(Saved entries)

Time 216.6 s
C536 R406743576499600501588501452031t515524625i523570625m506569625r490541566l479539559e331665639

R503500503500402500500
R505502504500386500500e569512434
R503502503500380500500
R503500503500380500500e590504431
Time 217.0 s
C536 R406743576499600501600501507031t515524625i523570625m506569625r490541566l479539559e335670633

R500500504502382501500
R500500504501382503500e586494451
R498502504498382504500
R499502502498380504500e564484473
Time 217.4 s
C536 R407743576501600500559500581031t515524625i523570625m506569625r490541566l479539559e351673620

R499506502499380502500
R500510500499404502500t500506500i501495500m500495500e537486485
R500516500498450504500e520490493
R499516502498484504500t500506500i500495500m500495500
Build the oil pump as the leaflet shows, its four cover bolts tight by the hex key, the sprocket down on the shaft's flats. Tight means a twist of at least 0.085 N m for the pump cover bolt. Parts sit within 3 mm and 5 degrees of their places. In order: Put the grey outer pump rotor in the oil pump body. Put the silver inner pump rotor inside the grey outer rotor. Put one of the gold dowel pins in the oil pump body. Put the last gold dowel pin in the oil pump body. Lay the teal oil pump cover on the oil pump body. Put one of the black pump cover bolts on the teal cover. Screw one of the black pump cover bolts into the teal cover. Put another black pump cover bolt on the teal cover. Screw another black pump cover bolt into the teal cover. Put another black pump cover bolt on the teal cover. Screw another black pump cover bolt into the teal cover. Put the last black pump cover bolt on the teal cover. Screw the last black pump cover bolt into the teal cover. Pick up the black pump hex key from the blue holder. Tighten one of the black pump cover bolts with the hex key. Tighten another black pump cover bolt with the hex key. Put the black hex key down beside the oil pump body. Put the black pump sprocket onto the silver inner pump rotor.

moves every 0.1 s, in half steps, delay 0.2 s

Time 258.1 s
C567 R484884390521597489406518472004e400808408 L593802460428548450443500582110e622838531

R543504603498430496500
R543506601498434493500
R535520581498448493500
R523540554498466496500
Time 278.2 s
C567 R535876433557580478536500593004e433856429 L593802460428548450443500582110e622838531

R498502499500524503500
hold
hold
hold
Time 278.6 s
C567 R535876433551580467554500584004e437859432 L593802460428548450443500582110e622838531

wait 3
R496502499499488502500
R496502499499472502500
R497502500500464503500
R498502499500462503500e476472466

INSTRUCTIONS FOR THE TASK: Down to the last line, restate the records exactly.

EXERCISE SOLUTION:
Time 216.6 s
C536 R406743576499600501588501452031t515524625i523570625m506569625r490541566l479539559e331665639

R503500503500402500500
R505502504500386500500e569512434
R503502503500380500500
R503500503500380500500e590504431
Time 217.0 s
C536 R406743576499600501600501507031t515524625i523570625m506569625r490541566l479539559e335670633

R500500504502382501500
R500500504501382503500e586494451
R498502504498382504500
R499502502498380504500e564484473
Time 217.4 s
C536 R407743576501600500559500581031t515524625i523570625m506569625r490541566l479539559e351673620

R499506502499380502500
R500510500499404502500t500506500i501495500m500495500e537486485
R500516500498450504500e520490493
R499516502498484504500t500506500i500495500m500495500
Build the oil pump as the leaflet shows, its four cover bolts tight by the hex key, the sprocket down on the shaft's flats. Tight means a twist of at least 0.085 N m for the pump cover bolt. Parts sit within 3 mm and 5 degrees of their places. In order: Put the grey outer pump rotor in the oil pump body. Put the silver inner pump rotor inside the grey outer rotor. Put one of the gold dowel pins in the oil pump body. Put the last gold dowel pin in the oil pump body. Lay the teal oil pump cover on the oil pump body. Put one of the black pump cover bolts on the teal cover. Screw one of the black pump cover bolts into the teal cover. Put another black pump cover bolt on the teal cover. Screw another black pump cover bolt into the teal cover. Put another black pump cover bolt on the teal cover. Screw another black pump cover bolt into the teal cover. Put the last black pump cover bolt on the teal cover. Screw the last black pump cover bolt into the teal cover. Pick up the black pump hex key from the blue holder. Tighten one of the black pump cover bolts with the hex key. Tighten another black pump cover bolt with the hex key. Put the black hex key down beside the oil pump body. Put the black pump sprocket onto the silver inner pump rotor.

moves every 0.1 s, in half steps, delay 0.2 s

Time 258.1 s
C567 R484884390521597489406518472004e400808408 L593802460428548450443500582110e622838531

R543504603498430496500
R543506601498434493500
R535520581498448493500
R523540554498466496500
Time 278.2 s
C567 R535876433557580478536500593004e433856429 L593802460428548450443500582110e622838531

R498502499500524503500
hold
hold
hold
Time 278.6 s
C567 R535876433551580467554500584004e437859432 L593802460428548450443500582110e622838531

wait 3
R496502499499488502500
R496502499499472502500
R497502500500464503500
R498502499500462503500e476472466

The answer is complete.